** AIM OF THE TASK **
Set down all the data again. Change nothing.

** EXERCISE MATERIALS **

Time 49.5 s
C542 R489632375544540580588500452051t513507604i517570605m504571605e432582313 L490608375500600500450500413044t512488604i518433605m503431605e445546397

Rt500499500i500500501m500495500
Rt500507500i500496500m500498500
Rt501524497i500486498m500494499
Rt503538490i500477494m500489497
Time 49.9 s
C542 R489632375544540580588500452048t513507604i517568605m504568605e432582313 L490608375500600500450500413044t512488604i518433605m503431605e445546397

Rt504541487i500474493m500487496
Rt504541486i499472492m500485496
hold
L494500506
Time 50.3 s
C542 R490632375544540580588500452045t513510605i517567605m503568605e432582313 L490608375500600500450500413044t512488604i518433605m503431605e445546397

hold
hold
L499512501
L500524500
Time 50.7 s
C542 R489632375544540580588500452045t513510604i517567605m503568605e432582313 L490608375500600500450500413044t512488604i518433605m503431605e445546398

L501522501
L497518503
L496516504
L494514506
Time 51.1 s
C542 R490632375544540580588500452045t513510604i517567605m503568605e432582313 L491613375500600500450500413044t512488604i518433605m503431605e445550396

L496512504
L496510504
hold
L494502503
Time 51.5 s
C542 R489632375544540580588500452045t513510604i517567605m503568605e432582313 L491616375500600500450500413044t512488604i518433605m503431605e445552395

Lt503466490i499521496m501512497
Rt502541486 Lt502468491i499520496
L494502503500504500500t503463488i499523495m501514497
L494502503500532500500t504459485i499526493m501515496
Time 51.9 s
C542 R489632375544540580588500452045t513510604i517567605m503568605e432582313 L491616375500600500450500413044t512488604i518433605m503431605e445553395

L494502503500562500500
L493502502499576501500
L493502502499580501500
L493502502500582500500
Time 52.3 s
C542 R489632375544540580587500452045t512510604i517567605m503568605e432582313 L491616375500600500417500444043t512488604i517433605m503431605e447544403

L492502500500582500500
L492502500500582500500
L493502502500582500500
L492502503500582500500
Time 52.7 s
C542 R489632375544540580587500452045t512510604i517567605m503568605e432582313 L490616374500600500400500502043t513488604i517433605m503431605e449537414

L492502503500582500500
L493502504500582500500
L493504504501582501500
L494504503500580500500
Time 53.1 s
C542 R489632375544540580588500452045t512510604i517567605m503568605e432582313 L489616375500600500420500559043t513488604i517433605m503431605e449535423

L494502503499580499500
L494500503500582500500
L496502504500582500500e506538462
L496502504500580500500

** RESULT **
Time 49.5 s
C542 R489632375544540580588500452051t513507604i517570605m504571605e432582313 L490608375500600500450500413044t512488604i518433605m503431605e445546397

Rt500499500i500500501m500495500
Rt500507500i500496500m500498500
Rt501524497i500486498m500494499
Rt503538490i500477494m500489497
Time 49.9 s
C542 R489632375544540580588500452048t513507604i517568605m504568605e432582313 L490608375500600500450500413044t512488604i518433605m503431605e445546397

Rt504541487i500474493m500487496
Rt504541486i499472492m500485496
hold
L494500506
Time 50.3 s
C542 R490632375544540580588500452045t513510605i517567605m503568605e432582313 L490608375500600500450500413044t512488604i518433605m503431605e445546397

hold
hold
L499512501
L500524500
Time 50.7 s
C542 R489632375544540580588500452045t513510604i517567605m503568605e432582313 L490608375500600500450500413044t512488604i518433605m503431605e445546398

L501522501
L497518503
L496516504
L494514506
Time 51.1 s
C542 R490632375544540580588500452045t513510604i517567605m503568605e432582313 L491613375500600500450500413044t512488604i518433605m503431605e445550396

L496512504
L496510504
hold
L494502503
Time 51.5 s
C542 R489632375544540580588500452045t513510604i517567605m503568605e432582313 L491616375500600500450500413044t512488604i518433605m503431605e445552395

Lt503466490i499521496m501512497
Rt502541486 Lt502468491i499520496
L494502503500504500500t503463488i499523495m501514497
L494502503500532500500t504459485i499526493m501515496
Time 51.9 s
C542 R489632375544540580588500452045t513510604i517567605m503568605e432582313 L491616375500600500450500413044t512488604i518433605m503431605e445553395

L494502503500562500500
L493502502499576501500
L493502502499580501500
L493502502500582500500
Time 52.3 s
C542 R489632375544540580587500452045t512510604i517567605m503568605e432582313 L491616375500600500417500444043t512488604i517433605m503431605e447544403

L492502500500582500500
L492502500500582500500
L493502502500582500500
L492502503500582500500
Time 52.7 s
C542 R489632375544540580587500452045t512510604i517567605m503568605e432582313 L490616374500600500400500502043t513488604i517433605m503431605e449537414

L492502503500582500500
L493502504500582500500
L493504504501582501500
L494504503500580500500
Time 53.1 s
C542 R489632375544540580588500452045t512510604i517567605m503568605e432582313 L489616375500600500420500559043t513488604i517433605m503431605e449535423

L494502503499580499500
L494500503500582500500
L496502504500582500500e506538462
L496502504500580500500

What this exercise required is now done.